C'mon C'mon
audience Reviews
, 77% Audience Score- Rating: 2 out of 5 starsA guy wanders NYC talking to his nephew. Not much happens, slow moving.
- Rating: 3 out of 5 starsIt's a well acted and real. It was too slow and the payoff at the and to mundane for my tastes.
- Rating: 4 out of 5 starsA very touching movie that is also realistic in its portrayal of humans as messy. The kid is annoying sometimes! The adult is inflexible sometimes! And while this movie can simply be enjoyed as a story of a man who has the chance to see the world through a kid's eyes, that's not even what it's really about to me. It's even more about a child modeling for an adult what it looks like to feel your feelings, a lesson that feelings are not bad in spite of what the current generation of adults were raised to think. It's also a beautiful story of reconciliation and reconnection between siblings. There are layers here and anchored by Joaquin Phoenix's reliable performance it's even more than meets the eye.
- Rating: 1.5 out of 5 starsI understand that this is an A-24 film and should be artistic, but I couldn't get into it. It has a very slow pace and after 20 minutes I was getting anxious for something to make me feel obligated to continue watching.
- Rating: 1.5 out of 5 starsI understand that this is an A-24 film and should be artistic, but I couldn't get into it. It has a very slow pace and after 20 minutes I was getting anxious for something to make me feel obligated to continue watching.
- Rating: 4 out of 5 starsIn the eye-opening greyscale, formulaic routine becomes more thoughtfully edged and approached innocently as Joaquin Phoenix, in recognizably reminisced form, interacts with a youthful perspective over the ever-changing world through his sweet dynamic with Woody Norman’s purifying mechanism as the discourse’s central heart within secondary extents. (B+)

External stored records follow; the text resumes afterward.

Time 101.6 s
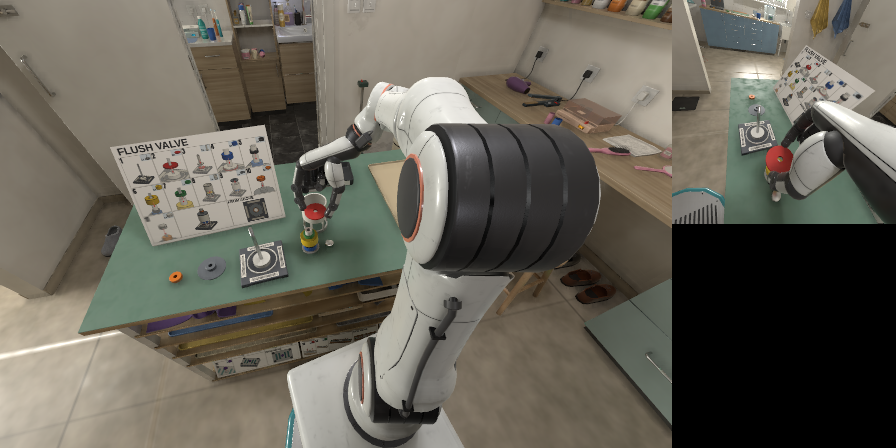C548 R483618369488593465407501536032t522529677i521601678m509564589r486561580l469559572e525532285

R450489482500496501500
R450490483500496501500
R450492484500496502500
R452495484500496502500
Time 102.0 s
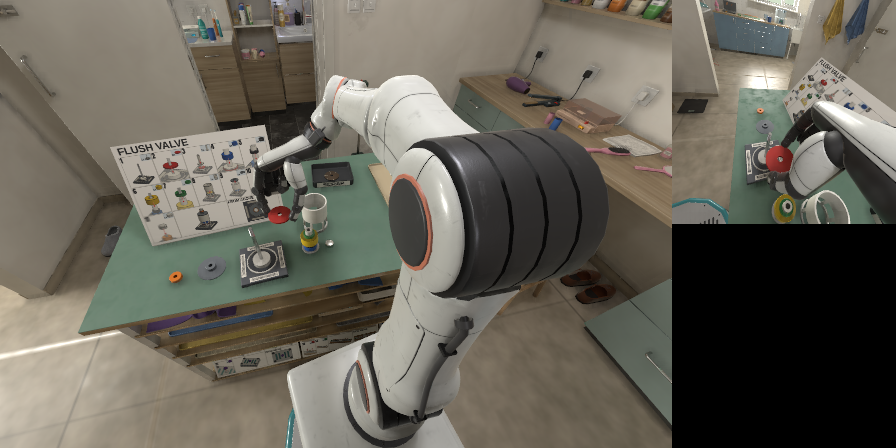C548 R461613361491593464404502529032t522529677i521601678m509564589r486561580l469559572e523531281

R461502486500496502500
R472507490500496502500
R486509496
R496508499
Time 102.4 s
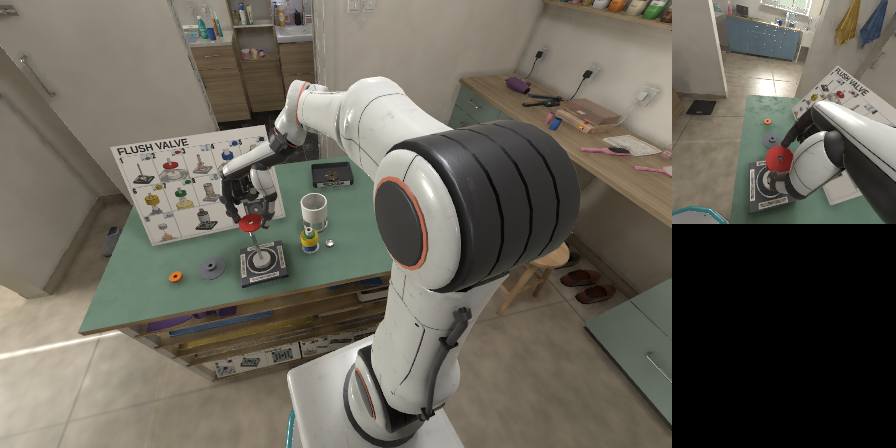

- Rating: 3 out of 5 starsThought provoking opening lines, but the story isn't as much. C'mon C'mon stay awake ...
- Rating: 2.5 out of 5 starsIt's like being in the era after Saturday morning cartoons and eating cold plain oatmeal for breakfast with someone else's kid. Can someone just make some pancakes and turn on some cartoons? Mildly amusing for awhile then it just becomes a snore as nothing has developed, nothing is happening, and nothing has resolved... like cold, plain oatmeal.
- Rating: 3 out of 5 starsGreat exterior cinematography for the most part, beautiful shots of the cities where the story takes place. The movie is a bit convoluted, using three main angles - interviews with children, the relationship between a brother and sister, and the relationship between the sister's son and the uncle - to make the same points over and over... and over. It could lose 40 minutes and be a much better film. By the end it is "OK, I get it, can this be over now?" Some unearned scenes near the end are a bit eye rolling and do not ring true. It is a very indulgent and flawed piece of film making. Might be better received by people who think it is super cool and amazing to have and raise children. What it shows really is how mundane and quotidian the daily family conflicts of life are. These points were made to me, but not sure the makers of this were shooting for that, probably more like "Isn't this touching and deep and philosophical and meaningful?" which I did not find it to be.
- Rating: 3.5 out of 5 starsI do think that its basically a cliché, well made and acted, but a cliché nonetheless which becomes more obvious as the movie goes along. That said, Phoenix is unusually subdued here which is the strongest aspect of the movie.